もう捕まることはわかりきってるんだ。好きなことをしようじゃないか。俺はそこから金を借りて豪遊しまくった。風俗通いもしたし、高級な料亭にも足を運んだ。もうそろそろいい加減十分だろうと思ったとき、ふと家庭の味というか、素朴な味を味わいたくなった。そこで俺は近所にあったレストランに連絡をしてみることにした。なに、ちょうど俺のスマホに届いていたダイレクトメールがきっかけだ。それほど期待してはいない。ここがダメだったらまた他を探してみるくらいの気概である。

そういった経緯から、俺はレストランにランチをいただきにやってきたのだ。一見普通の住宅にも見えるが本当にレストランなのだろうか。看板もでていないが、とにかく中に入ってみるしかあるまい。

「いらっしゃいませ。お待ちしておりました」

中に入るとウェイターが出迎えてくれた。それにしてもお待ちしていたとは一体。まるで俺がここに来ることが分かっていたかの様ではないか。いや考えすぎか。俺はテーブルまで案内され席に着いた。俺以外の客はいないみたいだ。貸し切り状態で気分がいい。メニューを確認するが、この時間帯はランチセットしかないようだ。仕方ない。ランチセットを注文し、しばし待つことにした。

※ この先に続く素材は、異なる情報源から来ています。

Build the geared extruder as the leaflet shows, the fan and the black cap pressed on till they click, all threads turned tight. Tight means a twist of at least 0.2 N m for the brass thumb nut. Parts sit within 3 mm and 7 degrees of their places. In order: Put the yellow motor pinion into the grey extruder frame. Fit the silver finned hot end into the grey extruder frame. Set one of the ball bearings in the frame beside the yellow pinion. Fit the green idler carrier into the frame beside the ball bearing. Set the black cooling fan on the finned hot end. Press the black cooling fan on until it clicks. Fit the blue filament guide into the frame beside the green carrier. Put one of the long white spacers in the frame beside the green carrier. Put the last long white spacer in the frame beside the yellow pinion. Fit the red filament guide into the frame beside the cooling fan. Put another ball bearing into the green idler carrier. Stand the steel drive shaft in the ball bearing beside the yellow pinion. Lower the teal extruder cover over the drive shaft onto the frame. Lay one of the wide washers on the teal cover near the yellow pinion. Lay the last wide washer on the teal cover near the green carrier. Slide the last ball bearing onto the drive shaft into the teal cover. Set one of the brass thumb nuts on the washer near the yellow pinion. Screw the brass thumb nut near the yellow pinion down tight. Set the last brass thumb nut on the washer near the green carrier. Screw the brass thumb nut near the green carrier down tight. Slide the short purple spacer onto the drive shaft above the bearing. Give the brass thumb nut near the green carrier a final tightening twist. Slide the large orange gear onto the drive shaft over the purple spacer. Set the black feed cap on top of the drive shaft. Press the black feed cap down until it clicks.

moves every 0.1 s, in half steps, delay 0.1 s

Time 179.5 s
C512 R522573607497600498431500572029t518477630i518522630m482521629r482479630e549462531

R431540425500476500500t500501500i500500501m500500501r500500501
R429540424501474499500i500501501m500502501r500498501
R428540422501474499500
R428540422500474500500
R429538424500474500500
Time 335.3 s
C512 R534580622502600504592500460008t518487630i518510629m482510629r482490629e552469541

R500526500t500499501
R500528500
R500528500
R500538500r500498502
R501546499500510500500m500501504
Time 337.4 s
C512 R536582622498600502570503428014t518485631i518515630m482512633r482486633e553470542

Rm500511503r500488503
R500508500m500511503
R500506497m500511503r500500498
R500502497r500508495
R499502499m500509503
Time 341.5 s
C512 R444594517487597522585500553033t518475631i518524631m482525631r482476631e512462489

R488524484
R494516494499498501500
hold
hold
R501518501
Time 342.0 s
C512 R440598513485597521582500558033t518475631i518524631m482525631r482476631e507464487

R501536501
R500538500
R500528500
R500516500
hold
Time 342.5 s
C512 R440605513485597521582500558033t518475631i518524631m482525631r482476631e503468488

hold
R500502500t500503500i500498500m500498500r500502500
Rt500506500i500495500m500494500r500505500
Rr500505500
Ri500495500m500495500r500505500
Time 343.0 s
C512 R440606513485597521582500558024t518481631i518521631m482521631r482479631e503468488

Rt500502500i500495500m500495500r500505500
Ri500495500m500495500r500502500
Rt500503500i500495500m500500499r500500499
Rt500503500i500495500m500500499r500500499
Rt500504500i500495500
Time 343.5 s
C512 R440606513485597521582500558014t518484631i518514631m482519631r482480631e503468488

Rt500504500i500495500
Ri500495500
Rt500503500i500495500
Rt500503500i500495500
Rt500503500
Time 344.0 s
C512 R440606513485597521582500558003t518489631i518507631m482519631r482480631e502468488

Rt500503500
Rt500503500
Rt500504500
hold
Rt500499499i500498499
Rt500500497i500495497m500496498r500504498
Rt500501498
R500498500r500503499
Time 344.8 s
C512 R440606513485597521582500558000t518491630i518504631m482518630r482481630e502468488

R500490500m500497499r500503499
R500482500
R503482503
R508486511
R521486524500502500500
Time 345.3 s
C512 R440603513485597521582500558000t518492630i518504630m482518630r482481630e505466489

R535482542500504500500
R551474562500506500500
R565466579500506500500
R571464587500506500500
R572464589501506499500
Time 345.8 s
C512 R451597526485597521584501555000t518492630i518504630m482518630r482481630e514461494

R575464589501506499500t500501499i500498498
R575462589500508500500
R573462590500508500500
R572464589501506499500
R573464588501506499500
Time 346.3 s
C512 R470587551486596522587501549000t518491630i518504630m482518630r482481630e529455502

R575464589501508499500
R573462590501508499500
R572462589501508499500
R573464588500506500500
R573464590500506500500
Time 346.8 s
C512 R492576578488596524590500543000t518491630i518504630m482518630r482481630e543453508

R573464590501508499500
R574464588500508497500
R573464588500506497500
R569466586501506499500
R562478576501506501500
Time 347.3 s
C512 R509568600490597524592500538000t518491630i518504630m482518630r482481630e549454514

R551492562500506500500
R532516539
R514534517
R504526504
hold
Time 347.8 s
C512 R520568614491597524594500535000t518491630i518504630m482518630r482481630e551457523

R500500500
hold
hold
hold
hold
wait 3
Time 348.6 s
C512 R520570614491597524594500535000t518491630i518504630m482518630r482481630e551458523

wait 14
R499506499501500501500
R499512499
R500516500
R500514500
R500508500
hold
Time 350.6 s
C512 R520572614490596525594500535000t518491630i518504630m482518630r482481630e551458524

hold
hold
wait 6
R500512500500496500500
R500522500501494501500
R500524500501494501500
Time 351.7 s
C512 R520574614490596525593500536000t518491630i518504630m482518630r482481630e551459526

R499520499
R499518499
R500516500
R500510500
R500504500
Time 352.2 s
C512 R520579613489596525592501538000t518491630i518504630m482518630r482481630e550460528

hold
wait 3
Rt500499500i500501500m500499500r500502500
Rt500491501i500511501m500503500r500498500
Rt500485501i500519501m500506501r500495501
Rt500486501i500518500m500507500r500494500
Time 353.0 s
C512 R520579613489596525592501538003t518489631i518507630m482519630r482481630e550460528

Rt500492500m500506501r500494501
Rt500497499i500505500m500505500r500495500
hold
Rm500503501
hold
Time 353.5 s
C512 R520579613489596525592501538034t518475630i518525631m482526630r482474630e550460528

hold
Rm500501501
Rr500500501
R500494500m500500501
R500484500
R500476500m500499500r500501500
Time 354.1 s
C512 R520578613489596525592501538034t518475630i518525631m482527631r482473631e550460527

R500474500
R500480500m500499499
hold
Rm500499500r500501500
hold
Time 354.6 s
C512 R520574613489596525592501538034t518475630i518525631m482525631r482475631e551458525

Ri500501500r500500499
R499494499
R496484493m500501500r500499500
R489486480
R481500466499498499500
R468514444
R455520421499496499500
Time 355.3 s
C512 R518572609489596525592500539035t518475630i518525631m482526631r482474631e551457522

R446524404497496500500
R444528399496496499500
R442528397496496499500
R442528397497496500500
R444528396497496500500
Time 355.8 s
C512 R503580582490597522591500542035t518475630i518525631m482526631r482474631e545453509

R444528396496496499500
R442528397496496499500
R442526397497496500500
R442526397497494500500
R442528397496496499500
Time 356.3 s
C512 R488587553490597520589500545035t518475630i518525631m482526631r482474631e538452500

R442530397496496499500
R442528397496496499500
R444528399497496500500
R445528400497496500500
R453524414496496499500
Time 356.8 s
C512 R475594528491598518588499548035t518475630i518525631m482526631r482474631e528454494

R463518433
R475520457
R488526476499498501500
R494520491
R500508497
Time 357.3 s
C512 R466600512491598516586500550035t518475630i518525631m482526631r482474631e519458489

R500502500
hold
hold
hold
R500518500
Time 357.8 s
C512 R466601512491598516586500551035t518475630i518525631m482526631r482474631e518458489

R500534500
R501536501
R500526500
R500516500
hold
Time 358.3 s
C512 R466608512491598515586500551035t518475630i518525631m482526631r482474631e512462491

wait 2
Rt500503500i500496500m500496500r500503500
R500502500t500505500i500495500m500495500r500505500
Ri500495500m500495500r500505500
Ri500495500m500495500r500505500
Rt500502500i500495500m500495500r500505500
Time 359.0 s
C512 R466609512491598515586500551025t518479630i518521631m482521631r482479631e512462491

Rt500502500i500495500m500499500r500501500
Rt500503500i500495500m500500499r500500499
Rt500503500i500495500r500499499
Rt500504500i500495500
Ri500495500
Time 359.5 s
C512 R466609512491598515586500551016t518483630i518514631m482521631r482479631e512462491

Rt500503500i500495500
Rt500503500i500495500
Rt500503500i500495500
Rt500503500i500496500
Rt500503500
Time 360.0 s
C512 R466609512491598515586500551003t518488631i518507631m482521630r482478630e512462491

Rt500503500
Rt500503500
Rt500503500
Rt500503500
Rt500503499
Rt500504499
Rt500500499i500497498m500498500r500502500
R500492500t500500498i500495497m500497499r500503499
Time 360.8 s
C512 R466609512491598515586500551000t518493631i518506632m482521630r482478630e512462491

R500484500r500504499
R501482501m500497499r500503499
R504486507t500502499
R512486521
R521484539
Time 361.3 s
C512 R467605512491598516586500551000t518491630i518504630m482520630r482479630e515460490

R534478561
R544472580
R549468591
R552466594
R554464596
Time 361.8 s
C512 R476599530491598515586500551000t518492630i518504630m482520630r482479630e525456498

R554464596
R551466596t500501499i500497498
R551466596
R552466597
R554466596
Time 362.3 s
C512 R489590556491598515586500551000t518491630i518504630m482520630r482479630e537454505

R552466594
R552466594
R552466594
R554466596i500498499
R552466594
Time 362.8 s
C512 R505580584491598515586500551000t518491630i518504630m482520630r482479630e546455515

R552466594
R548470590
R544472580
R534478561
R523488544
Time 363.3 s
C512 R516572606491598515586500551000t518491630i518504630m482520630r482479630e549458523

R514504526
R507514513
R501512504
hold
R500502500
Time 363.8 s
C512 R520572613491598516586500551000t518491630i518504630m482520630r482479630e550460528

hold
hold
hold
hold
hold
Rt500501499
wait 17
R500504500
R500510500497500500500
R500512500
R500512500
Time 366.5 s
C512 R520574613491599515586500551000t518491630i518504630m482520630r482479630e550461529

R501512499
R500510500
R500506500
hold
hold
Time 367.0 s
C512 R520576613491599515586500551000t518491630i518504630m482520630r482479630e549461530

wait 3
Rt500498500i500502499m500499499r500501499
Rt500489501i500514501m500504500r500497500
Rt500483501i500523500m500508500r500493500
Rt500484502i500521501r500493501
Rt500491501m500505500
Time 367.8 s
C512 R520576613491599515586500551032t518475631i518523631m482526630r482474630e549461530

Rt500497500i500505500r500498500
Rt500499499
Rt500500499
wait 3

アペリティーを飲んで一息つく。入ったときはあまり意識していなかったが豪華な内装である。その割に客は少ないが大丈夫なのだろうか。これであまりうまくない割に高額な請求をされるようなことがあったら笑えないぞ。金はあるから心配はいらないと思うが、こういうところで小心者な自分がでてきてしまう。落ち着け、ランチくらいでそこまで高額になることもあるまい。それにしてもこの紅茶美味いな。あっという間に飲み干してしまった。茶葉がいいのだろうか。紅茶には詳しくないのだがなんだか懐かしい味がした。心が温まるような感じだ。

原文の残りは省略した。